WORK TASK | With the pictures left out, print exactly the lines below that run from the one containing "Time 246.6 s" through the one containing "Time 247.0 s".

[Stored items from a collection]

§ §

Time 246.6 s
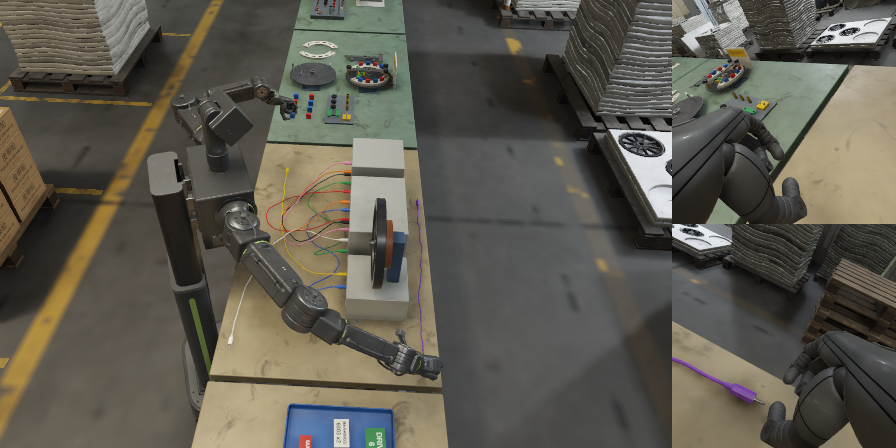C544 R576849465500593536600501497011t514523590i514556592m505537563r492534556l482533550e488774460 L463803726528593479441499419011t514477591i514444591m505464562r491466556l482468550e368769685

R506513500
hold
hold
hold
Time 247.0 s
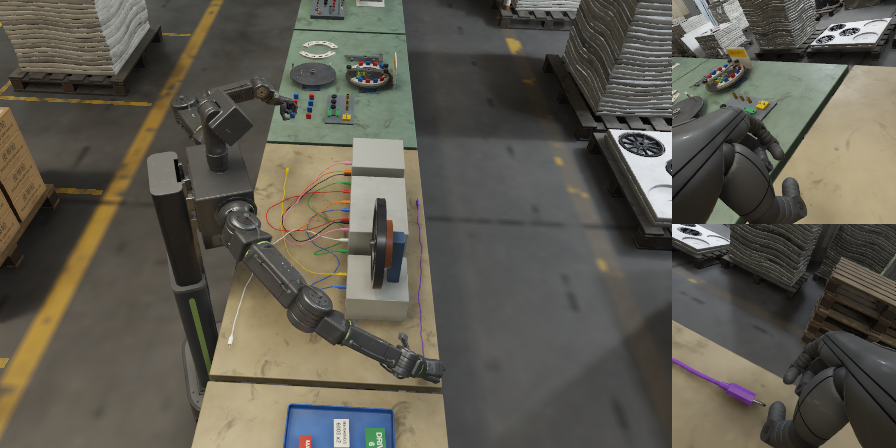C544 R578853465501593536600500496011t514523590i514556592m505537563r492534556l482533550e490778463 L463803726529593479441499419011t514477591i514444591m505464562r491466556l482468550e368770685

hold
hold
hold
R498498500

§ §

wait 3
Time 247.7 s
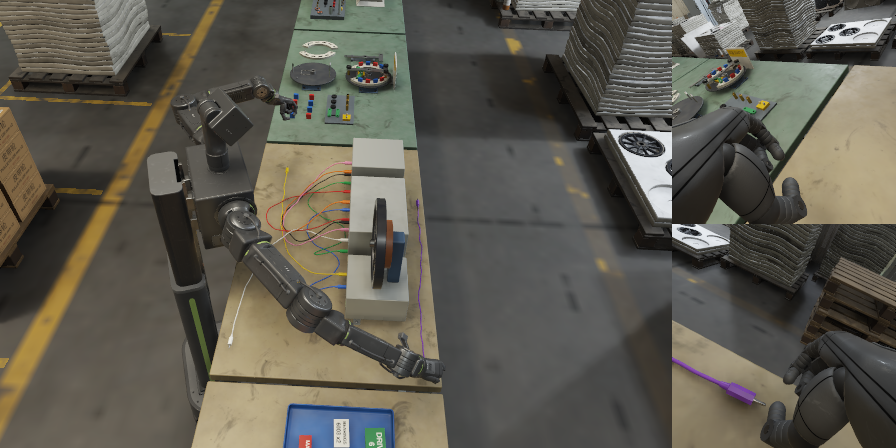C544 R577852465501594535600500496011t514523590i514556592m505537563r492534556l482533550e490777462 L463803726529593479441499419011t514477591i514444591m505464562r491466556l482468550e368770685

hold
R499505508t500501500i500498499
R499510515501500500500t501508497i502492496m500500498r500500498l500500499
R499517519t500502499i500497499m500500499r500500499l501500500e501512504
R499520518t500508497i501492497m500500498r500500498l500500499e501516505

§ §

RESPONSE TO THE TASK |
Time 246.6 s
C544 R576849465500593536600501497011t514523590i514556592m505537563r492534556l482533550e488774460 L463803726528593479441499419011t514477591i514444591m505464562r491466556l482468550e368769685

R506513500
hold
hold
hold
Time 247.0 s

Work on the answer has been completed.